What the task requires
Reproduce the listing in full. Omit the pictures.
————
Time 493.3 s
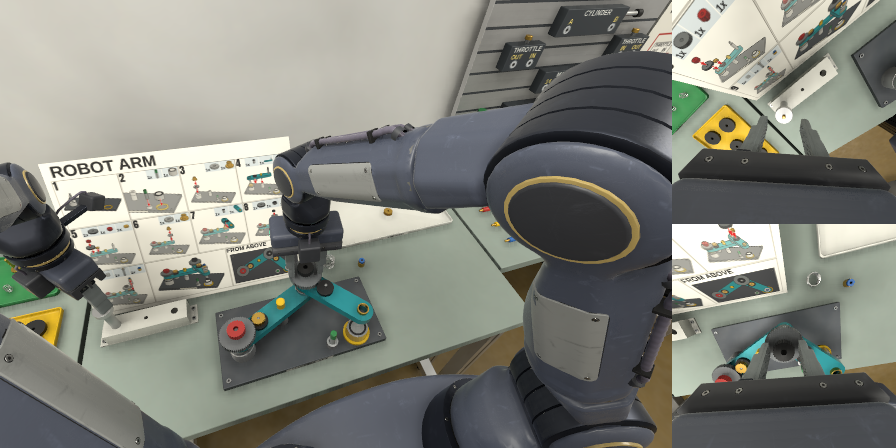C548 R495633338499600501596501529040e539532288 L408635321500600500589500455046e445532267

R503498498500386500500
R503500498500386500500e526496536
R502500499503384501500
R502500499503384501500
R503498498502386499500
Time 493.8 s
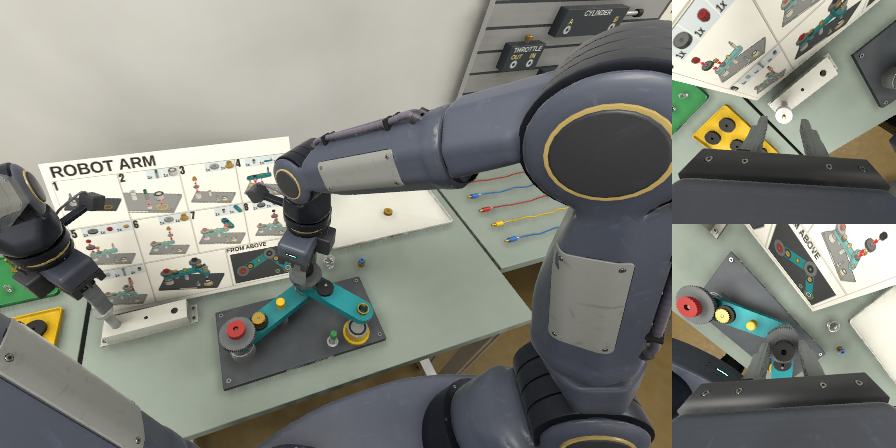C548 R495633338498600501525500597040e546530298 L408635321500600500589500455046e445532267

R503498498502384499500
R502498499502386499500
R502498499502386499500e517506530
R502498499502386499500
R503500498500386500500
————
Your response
Time 493.3 s
C548 R495633338499600501596501529040e539532288 L408635321500600500589500455046e445532267

R503498498500386500500
R503500498500386500500e526496536
R502500499503384501500
R502500499503384501500
R503498498502386499500
Time 493.8 s
C548 R495633338498600501525500597040e546530298 L408635321500600500589500455046e445532267

R503498498502384499500
R502498499502386499500
R502498499502386499500e517506530
R502498499502386499500
R503500498500386500500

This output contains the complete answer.